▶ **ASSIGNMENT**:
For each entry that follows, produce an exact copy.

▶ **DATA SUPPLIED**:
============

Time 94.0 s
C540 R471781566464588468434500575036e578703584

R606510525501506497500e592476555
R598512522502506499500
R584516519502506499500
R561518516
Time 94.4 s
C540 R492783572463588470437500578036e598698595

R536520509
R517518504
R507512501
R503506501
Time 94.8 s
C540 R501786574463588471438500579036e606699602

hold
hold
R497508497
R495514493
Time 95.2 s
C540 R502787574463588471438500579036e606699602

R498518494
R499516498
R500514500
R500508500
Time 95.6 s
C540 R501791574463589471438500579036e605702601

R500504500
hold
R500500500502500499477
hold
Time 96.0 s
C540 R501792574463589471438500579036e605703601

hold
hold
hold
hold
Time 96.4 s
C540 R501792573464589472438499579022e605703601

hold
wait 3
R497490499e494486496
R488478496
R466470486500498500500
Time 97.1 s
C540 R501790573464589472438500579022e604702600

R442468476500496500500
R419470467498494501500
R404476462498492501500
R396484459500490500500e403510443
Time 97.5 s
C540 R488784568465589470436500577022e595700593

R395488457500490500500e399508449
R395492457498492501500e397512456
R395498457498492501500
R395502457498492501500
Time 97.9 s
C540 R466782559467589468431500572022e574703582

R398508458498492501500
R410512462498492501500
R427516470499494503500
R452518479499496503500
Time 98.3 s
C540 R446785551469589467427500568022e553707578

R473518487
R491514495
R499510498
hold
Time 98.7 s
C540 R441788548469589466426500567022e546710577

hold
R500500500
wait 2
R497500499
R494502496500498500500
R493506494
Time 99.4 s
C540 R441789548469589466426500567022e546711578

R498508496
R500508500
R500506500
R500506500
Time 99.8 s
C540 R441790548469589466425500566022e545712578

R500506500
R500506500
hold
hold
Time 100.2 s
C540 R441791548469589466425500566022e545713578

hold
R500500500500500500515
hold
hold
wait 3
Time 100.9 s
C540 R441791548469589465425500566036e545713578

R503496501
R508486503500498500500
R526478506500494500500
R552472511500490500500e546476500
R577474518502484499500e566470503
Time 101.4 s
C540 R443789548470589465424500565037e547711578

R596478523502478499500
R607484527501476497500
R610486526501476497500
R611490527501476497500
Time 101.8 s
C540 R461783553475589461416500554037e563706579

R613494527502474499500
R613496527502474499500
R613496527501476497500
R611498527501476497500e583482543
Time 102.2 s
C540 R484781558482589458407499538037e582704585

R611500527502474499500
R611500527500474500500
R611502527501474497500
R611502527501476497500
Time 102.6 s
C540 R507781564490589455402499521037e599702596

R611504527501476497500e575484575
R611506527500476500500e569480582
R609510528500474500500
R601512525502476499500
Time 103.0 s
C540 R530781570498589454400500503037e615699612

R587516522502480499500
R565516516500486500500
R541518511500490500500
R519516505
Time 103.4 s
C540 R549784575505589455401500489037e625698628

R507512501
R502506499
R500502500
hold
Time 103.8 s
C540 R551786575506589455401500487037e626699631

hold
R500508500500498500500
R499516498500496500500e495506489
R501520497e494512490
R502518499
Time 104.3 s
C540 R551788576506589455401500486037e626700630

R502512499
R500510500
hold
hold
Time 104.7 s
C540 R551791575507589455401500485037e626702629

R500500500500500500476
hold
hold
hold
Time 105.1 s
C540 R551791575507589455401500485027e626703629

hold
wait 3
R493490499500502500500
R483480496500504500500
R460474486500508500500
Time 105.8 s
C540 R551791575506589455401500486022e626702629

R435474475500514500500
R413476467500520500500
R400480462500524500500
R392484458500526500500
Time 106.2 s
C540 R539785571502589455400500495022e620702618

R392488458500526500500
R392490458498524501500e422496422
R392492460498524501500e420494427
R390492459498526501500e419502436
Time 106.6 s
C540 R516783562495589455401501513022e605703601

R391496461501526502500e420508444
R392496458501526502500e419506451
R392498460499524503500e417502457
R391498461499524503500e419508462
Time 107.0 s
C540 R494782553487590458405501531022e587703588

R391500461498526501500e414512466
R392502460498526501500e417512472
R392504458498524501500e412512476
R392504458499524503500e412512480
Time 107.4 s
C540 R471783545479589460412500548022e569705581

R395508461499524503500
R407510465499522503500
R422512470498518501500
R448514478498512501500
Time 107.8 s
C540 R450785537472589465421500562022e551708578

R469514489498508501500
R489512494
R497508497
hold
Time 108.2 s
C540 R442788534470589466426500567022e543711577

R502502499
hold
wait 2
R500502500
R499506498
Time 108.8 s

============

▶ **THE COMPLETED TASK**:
Time 94.0 s
C540 R471781566464588468434500575036e578703584

R606510525501506497500e592476555
R598512522502506499500
R584516519502506499500
R561518516
Time 94.4 s
C540 R492783572463588470437500578036e598698595

R536520509
R517518504
R507512501
R503506501
Time 94.8 s
C540 R501786574463588471438500579036e606699602

hold
hold
R497508497
R495514493
Time 95.2 s
C540 R502787574463588471438500579036e606699602

R498518494
R499516498
R500514500
R500508500
Time 95.6 s
C540 R501791574463589471438500579036e605702601

R500504500
hold
R500500500502500499477
hold
Time 96.0 s
C540 R501792574463589471438500579036e605703601

hold
hold
hold
hold
Time 96.4 s
C540 R501792573464589472438499579022e605703601

hold
wait 3
R497490499e494486496
R488478496
R466470486500498500500
Time 97.1 s
C540 R501790573464589472438500579022e604702600

R442468476500496500500
R419470467498494501500
R404476462498492501500
R396484459500490500500e403510443
Time 97.5 s
C540 R488784568465589470436500577022e595700593

R395488457500490500500e399508449
R395492457498492501500e397512456
R395498457498492501500
R395502457498492501500
Time 97.9 s
C540 R466782559467589468431500572022e574703582

R398508458498492501500
R410512462498492501500
R427516470499494503500
R452518479499496503500
Time 98.3 s
C540 R446785551469589467427500568022e553707578

R473518487
R491514495
R499510498
hold
Time 98.7 s
C540 R441788548469589466426500567022e546710577

hold
R500500500
wait 2
R497500499
R494502496500498500500
R493506494
Time 99.4 s
C540 R441789548469589466426500567022e546711578

R498508496
R500508500
R500506500
R500506500
Time 99.8 s
C540 R441790548469589466425500566022e545712578

R500506500
R500506500
hold
hold
Time 100.2 s
C540 R441791548469589466425500566022e545713578

hold
R500500500500500500515
hold
hold
wait 3
Time 100.9 s
C540 R441791548469589465425500566036e545713578

R503496501
R508486503500498500500
R526478506500494500500
R552472511500490500500e546476500
R577474518502484499500e566470503
Time 101.4 s
C540 R443789548470589465424500565037e547711578

R596478523502478499500
R607484527501476497500
R610486526501476497500
R611490527501476497500
Time 101.8 s
C540 R461783553475589461416500554037e563706579

R613494527502474499500
R613496527502474499500
R613496527501476497500
R611498527501476497500e583482543
Time 102.2 s
C540 R484781558482589458407499538037e582704585

R611500527502474499500
R611500527500474500500
R611502527501474497500
R611502527501476497500
Time 102.6 s
C540 R507781564490589455402499521037e599702596

R611504527501476497500e575484575
R611506527500476500500e569480582
R609510528500474500500
R601512525502476499500
Time 103.0 s
C540 R530781570498589454400500503037e615699612

R587516522502480499500
R565516516500486500500
R541518511500490500500
R519516505
Time 103.4 s
C540 R549784575505589455401500489037e625698628

R507512501
R502506499
R500502500
hold
Time 103.8 s
C540 R551786575506589455401500487037e626699631

hold
R500508500500498500500
R499516498500496500500e495506489
R501520497e494512490
R502518499
Time 104.3 s
C540 R551788576506589455401500486037e626700630

R502512499
R500510500
hold
hold
Time 104.7 s
C540 R551791575507589455401500485037e626702629

R500500500500500500476
hold
hold
hold
Time 105.1 s
C540 R551791575507589455401500485027e626703629

hold
wait 3
R493490499500502500500
R483480496500504500500
R460474486500508500500
Time 105.8 s
C540 R551791575506589455401500486022e626702629

R435474475500514500500
R413476467500520500500
R400480462500524500500
R392484458500526500500
Time 106.2 s
C540 R539785571502589455400500495022e620702618

R392488458500526500500
R392490458498524501500e422496422
R392492460498524501500e420494427
R390492459498526501500e419502436
Time 106.6 s
C540 R516783562495589455401501513022e605703601

R391496461501526502500e420508444
R392496458501526502500e419506451
R392498460499524503500e417502457
R391498461499524503500e419508462
Time 107.0 s
C540 R494782553487590458405501531022e587703588

R391500461498526501500e414512466
R392502460498526501500e417512472
R392504458498524501500e412512476
R392504458499524503500e412512480
Time 107.4 s
C540 R471783545479589460412500548022e569705581

R395508461499524503500
R407510465499522503500
R422512470498518501500
R448514478498512501500
Time 107.8 s
C540 R450785537472589465421500562022e551708578

R469514489498508501500
R489512494
R497508497
hold
Time 108.2 s
C540 R442788534470589466426500567022e543711577

R502502499
hold
wait 2
R500502500
R499506498
Time 108.8 s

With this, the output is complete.